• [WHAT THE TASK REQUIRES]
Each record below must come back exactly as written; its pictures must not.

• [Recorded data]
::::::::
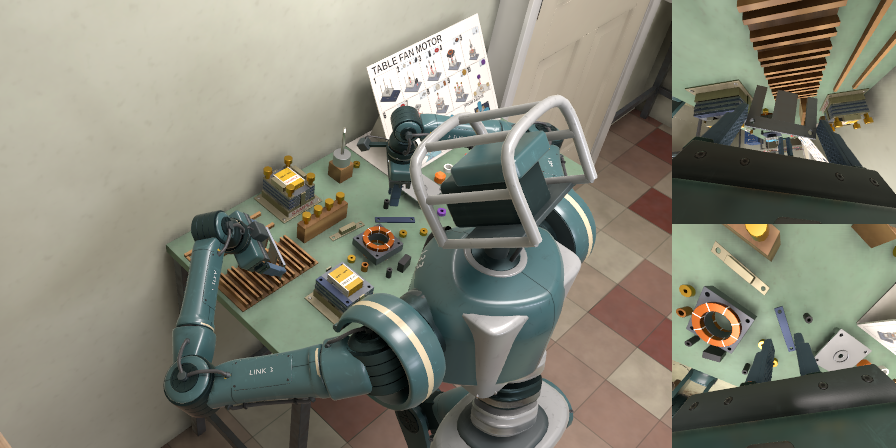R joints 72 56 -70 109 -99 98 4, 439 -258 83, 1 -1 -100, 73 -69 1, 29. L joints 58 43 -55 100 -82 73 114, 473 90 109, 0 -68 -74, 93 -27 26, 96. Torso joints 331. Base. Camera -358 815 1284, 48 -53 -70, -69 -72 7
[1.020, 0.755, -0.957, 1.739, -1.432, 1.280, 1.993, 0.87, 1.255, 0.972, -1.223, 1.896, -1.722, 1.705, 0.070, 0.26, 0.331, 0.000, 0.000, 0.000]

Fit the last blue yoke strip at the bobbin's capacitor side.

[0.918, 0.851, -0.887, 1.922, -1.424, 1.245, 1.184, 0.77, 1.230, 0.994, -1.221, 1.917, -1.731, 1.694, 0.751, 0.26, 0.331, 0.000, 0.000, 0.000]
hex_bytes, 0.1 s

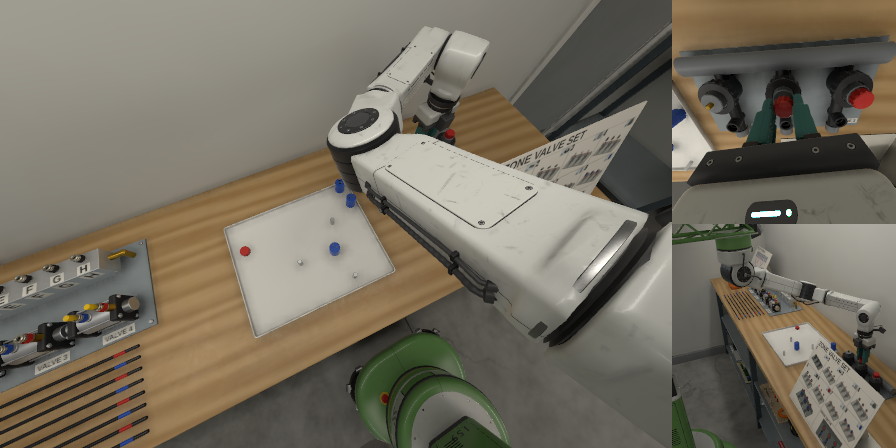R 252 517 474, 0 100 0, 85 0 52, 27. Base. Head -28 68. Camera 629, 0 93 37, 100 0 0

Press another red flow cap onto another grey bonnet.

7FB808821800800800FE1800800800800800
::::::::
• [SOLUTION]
R joints 72 56 -70 109 -99 98 4, 439 -258 83, 1 -1 -100, 73 -69 1, 29. L joints 58 43 -55 100 -82 73 114, 473 90 109, 0 -68 -74, 93 -27 26, 96. Torso joints 331. Base. Camera -358 815 1284, 48 -53 -70, -69 -72 7
[1.020, 0.755, -0.957, 1.739, -1.432, 1.280, 1.993, 0.87, 1.255, 0.972, -1.223, 1.896, -1.722, 1.705, 0.070, 0.26, 0.331, 0.000, 0.000, 0.000]

Fit the last blue yoke strip at the bobbin's capacitor side.

[0.918, 0.851, -0.887, 1.922, -1.424, 1.245, 1.184, 0.77, 1.230, 0.994, -1.221, 1.917, -1.731, 1.694, 0.751, 0.26, 0.331, 0.000, 0.000, 0.000]
hex_bytes, 0.1 s

R 252 517 474, 0 100 0, 85 0 52, 27. Base. Head -28 68. Camera 629, 0 93 37, 100 0 0

Press another red flow cap onto another grey bonnet.

7FB808821800800800FE1800800800800800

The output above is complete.